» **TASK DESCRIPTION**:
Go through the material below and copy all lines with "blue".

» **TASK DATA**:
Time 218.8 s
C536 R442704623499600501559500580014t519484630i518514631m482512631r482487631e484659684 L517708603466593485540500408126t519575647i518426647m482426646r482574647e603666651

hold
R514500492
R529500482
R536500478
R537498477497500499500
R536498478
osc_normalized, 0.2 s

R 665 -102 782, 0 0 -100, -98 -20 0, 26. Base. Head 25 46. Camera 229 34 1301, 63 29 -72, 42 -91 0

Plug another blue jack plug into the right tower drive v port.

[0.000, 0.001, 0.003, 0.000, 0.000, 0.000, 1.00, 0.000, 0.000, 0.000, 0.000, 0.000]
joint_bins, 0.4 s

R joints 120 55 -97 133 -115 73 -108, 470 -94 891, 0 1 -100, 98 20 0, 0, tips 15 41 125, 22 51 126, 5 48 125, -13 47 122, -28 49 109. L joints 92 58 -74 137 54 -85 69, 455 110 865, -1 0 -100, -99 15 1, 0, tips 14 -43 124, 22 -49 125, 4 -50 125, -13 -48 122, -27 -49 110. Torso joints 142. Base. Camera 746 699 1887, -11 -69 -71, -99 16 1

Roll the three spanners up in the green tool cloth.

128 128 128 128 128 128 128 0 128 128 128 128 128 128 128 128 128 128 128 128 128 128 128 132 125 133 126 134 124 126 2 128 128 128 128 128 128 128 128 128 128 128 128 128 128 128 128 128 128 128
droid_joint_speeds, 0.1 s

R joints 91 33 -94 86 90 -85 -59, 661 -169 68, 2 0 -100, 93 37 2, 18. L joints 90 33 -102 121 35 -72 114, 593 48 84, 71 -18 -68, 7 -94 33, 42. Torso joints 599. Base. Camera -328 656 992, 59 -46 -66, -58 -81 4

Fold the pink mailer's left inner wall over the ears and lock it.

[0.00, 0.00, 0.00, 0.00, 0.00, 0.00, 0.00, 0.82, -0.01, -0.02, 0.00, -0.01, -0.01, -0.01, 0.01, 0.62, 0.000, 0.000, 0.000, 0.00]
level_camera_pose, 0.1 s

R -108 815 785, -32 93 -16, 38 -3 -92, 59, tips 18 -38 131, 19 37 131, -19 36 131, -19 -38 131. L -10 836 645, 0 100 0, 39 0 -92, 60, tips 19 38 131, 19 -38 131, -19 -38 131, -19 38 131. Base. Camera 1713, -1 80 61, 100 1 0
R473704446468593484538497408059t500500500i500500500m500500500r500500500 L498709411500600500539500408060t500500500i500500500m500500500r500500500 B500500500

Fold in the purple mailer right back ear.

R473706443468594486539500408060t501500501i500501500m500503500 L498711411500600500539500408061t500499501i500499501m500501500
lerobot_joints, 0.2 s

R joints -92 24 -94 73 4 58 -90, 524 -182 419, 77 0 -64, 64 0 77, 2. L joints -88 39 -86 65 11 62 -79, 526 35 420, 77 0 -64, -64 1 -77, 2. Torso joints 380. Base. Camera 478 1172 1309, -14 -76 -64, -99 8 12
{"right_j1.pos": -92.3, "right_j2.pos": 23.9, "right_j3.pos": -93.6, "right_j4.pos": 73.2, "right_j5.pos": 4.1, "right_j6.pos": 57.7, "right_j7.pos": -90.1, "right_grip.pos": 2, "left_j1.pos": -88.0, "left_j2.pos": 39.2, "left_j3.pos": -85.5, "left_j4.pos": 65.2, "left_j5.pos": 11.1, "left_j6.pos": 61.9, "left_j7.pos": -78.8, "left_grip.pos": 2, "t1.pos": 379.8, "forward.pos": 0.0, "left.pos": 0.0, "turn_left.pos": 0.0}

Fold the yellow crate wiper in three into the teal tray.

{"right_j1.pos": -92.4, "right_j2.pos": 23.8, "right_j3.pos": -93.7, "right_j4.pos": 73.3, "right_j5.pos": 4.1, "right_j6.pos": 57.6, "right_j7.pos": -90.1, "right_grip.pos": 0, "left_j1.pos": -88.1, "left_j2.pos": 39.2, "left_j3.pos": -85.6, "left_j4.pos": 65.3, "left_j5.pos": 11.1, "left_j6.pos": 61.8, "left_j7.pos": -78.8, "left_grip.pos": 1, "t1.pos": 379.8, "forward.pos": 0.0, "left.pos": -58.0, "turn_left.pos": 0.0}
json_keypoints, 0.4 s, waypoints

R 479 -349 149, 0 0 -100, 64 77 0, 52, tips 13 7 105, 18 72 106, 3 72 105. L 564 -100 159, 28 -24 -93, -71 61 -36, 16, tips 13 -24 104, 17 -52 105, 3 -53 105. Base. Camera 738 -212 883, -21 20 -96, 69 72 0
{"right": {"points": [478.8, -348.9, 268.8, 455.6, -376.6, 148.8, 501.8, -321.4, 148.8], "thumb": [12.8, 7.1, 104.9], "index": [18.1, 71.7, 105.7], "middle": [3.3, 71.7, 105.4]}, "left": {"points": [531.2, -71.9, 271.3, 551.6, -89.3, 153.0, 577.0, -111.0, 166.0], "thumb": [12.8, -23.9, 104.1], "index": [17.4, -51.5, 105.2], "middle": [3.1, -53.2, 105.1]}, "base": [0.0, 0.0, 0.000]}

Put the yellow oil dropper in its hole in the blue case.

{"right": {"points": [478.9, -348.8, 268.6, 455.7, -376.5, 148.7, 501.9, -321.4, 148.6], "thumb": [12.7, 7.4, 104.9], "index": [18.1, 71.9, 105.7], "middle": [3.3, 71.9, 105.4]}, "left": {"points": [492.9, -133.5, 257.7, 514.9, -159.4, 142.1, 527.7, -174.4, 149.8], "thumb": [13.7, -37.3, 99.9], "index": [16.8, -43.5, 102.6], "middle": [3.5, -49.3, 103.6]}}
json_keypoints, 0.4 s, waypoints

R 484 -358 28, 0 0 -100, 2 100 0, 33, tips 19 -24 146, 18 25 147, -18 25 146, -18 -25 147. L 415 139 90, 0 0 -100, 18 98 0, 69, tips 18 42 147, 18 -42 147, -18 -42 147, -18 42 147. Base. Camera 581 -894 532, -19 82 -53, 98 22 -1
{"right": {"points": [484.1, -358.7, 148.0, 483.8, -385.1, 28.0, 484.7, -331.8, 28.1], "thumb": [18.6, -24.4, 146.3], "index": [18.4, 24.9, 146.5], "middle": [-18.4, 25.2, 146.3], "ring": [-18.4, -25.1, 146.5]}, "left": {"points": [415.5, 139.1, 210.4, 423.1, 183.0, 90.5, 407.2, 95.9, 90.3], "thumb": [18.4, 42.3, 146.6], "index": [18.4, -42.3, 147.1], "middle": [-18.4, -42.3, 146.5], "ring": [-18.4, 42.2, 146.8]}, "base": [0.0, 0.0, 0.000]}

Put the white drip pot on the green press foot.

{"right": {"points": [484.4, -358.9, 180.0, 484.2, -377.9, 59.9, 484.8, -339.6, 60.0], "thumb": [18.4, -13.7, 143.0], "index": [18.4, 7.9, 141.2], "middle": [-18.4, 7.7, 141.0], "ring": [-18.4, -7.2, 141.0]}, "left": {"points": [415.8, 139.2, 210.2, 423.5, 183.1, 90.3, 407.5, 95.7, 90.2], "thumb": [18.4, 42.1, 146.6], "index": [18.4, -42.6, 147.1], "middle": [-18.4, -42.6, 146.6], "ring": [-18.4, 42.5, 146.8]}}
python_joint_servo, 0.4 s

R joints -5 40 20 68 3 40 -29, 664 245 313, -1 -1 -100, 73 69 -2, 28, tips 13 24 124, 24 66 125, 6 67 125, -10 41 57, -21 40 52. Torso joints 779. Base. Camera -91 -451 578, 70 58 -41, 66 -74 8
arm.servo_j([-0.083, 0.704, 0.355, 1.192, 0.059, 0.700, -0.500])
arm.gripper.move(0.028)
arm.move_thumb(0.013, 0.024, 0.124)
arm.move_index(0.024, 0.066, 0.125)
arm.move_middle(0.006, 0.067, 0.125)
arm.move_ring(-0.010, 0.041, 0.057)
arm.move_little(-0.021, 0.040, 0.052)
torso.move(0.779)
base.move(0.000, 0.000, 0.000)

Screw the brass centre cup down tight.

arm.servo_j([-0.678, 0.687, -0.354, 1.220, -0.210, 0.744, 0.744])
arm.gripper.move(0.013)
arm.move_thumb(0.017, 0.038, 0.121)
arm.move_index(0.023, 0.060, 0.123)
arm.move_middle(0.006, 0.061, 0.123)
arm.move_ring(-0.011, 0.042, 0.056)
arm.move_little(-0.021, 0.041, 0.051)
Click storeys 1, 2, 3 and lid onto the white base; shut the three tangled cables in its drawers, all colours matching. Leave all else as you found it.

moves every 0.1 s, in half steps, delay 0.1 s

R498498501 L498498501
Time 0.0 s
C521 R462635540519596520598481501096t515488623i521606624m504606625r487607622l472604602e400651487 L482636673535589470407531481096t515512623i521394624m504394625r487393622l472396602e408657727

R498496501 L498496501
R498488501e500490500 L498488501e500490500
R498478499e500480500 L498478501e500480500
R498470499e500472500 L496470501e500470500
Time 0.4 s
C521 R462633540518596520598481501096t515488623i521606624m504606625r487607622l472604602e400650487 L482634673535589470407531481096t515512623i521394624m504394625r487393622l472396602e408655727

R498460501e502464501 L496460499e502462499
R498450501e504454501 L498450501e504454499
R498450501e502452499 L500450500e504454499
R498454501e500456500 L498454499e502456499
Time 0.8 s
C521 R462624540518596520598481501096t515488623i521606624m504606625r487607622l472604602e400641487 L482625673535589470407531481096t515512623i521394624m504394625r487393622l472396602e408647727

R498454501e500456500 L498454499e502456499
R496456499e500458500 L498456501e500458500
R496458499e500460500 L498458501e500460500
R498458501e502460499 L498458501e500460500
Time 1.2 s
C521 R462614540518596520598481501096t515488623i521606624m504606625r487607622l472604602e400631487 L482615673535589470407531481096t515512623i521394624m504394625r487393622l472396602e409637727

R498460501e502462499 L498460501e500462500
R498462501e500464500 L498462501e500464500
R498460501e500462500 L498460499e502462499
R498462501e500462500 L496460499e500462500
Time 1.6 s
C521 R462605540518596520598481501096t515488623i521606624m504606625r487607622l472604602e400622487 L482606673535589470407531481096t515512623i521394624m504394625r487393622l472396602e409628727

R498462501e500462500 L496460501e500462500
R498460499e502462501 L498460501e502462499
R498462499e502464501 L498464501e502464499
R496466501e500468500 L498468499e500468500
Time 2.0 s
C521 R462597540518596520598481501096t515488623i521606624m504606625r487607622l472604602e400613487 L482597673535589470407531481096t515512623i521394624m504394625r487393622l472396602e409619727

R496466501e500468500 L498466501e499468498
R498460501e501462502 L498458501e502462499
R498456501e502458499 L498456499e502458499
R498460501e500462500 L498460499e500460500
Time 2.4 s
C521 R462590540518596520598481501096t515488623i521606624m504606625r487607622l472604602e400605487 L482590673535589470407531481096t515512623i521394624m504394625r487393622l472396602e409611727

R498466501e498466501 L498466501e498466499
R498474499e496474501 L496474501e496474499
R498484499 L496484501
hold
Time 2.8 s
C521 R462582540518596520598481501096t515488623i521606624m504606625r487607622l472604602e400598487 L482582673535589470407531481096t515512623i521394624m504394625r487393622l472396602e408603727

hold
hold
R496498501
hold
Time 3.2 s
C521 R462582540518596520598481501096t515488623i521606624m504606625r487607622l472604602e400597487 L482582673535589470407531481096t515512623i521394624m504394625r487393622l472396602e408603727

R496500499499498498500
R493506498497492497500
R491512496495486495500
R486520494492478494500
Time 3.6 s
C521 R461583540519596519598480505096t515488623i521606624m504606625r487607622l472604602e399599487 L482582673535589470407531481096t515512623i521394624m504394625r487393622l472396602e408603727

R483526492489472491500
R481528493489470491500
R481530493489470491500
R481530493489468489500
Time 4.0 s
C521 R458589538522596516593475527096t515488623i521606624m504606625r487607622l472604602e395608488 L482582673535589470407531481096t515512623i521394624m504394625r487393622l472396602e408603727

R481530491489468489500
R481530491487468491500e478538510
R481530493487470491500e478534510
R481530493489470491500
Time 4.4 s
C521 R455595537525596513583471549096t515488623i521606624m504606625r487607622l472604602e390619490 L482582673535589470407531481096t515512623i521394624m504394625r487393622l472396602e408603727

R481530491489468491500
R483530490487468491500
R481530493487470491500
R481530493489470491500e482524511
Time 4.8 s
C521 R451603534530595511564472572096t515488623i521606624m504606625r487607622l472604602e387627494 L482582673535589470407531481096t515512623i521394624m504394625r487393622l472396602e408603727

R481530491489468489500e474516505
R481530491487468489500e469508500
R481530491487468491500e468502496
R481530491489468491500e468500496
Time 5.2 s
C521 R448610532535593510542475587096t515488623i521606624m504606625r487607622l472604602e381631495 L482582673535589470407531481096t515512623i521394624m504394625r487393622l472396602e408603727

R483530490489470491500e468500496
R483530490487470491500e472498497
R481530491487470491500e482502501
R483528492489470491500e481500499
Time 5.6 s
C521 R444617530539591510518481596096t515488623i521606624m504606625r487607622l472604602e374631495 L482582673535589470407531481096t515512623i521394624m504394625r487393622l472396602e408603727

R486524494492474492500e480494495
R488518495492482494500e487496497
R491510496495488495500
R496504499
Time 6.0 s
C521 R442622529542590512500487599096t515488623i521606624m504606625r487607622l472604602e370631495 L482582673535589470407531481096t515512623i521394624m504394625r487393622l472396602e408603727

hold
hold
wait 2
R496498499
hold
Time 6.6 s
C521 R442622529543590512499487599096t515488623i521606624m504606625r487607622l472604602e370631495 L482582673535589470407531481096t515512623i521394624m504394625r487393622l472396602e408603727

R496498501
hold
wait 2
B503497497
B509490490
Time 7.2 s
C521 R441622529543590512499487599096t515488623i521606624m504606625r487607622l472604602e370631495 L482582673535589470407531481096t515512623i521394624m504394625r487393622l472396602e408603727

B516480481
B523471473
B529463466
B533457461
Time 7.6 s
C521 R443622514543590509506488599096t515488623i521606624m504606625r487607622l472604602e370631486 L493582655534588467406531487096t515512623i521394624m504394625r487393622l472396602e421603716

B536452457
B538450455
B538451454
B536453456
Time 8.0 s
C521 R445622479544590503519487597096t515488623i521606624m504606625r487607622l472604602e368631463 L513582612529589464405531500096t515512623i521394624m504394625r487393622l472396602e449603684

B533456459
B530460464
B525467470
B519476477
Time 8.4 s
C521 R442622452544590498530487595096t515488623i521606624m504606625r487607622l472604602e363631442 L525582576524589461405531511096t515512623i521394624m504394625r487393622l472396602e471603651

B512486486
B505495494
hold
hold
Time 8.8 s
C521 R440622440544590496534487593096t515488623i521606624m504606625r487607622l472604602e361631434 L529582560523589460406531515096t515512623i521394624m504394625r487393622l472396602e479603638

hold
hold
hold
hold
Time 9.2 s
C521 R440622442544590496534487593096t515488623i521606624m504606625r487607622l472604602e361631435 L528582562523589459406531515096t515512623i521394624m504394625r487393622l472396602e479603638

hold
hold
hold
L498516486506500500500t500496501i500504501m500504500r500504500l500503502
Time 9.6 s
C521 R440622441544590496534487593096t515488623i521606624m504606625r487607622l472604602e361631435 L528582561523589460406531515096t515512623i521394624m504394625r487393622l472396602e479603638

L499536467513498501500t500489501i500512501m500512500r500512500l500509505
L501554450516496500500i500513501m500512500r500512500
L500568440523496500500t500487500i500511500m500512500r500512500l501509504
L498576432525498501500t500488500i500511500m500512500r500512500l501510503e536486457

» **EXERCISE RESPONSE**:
Plug another blue jack plug into the right tower drive v port.
Put the yellow oil dropper in its hole in the blue case.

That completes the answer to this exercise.